Idempotence and grouped expressions
Section titled “Idempotence and grouped expressions”The formatter aims for idempotence: format(parse(format(parse(x)))) should stabilize. Concrete example: if and while headers emit a parenthesized condition for a C#-like look. If the condition is already a grouped expression (( … ) in the AST), the emitter must not add another pair of parentheses or the tree would grow on each pass.
That logic lives in emit_parenthesized_condition in statements_emit.rs: grouped conditions delegate to condition.emit only; other shapes wrap with literal ( ).

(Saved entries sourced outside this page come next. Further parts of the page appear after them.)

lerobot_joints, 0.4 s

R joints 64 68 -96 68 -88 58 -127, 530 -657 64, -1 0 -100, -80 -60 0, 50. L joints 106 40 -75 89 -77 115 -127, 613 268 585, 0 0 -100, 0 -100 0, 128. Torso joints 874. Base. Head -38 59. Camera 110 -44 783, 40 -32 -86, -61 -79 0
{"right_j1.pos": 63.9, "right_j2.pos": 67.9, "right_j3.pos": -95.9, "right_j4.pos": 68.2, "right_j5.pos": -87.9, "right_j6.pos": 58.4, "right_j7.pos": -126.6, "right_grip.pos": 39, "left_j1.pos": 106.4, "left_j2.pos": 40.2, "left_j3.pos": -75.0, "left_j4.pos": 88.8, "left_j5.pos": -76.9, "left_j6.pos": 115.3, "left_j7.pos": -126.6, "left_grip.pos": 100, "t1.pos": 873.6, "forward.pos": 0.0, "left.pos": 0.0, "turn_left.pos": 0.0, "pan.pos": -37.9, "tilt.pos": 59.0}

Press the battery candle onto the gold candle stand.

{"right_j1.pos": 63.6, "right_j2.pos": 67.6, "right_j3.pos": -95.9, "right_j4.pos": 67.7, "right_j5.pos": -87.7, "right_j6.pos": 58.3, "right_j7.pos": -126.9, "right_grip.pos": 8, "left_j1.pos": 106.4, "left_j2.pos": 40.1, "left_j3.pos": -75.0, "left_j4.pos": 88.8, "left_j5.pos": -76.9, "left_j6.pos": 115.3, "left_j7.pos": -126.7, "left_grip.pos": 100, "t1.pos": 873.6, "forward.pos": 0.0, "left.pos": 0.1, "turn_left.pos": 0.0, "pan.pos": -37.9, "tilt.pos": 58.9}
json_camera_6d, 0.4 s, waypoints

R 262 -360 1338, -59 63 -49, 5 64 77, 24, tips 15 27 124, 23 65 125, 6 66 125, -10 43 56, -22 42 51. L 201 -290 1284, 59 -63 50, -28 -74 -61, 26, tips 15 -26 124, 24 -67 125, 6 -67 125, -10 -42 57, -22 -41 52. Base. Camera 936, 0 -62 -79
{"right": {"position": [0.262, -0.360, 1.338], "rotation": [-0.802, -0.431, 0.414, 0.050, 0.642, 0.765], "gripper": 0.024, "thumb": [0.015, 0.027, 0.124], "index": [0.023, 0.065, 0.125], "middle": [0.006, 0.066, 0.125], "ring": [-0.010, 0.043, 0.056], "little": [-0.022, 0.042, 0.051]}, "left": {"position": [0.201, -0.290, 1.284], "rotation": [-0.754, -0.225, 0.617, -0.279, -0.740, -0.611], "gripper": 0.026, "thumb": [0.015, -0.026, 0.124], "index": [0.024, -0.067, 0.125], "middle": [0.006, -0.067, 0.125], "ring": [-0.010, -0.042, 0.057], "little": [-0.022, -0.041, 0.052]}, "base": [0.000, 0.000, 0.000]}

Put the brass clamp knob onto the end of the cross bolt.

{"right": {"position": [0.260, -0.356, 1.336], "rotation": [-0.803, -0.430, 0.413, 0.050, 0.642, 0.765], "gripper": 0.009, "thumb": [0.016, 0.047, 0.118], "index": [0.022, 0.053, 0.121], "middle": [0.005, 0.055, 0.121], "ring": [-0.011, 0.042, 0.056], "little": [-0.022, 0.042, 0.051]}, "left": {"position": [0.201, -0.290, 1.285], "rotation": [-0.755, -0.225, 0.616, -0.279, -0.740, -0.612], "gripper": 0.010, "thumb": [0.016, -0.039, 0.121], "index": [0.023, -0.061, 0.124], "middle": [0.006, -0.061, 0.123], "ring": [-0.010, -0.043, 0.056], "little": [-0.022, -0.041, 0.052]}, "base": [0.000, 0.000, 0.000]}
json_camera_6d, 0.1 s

Use the same pattern whenever syntax allows redundant grouping that your emitter might re-introduce.
CLI and LSP
Section titled “CLI and LSP”- CLI:
beskid formatreads a file or directory, parses, runsformat_program, then writes stdout,--output,--write, or validates with--check. - LSP: the formatting handler calls the same
format_programon the parsed buffer; range formatting currently replaces the full document (see LSP architecture).
Both paths require a successful parse; there is no best-effort partial format on parse errors.
Regression testing (compiler repo)
Section titled “Regression testing (compiler repo)”- Coverage policy: Test harnesses and fixtures.
- CI:
nox -s format_regressionandbeskid format --checkon the fixture tree; LSP unit testsinclude_str!thedocs_and_controlfixture to assert the handler matchesformat_program. - Corelib (optional):
BESKID_FORMAT_CORPUS=1withnox -s format_corpus_corelibrunsscripts/format_corpus_check.py.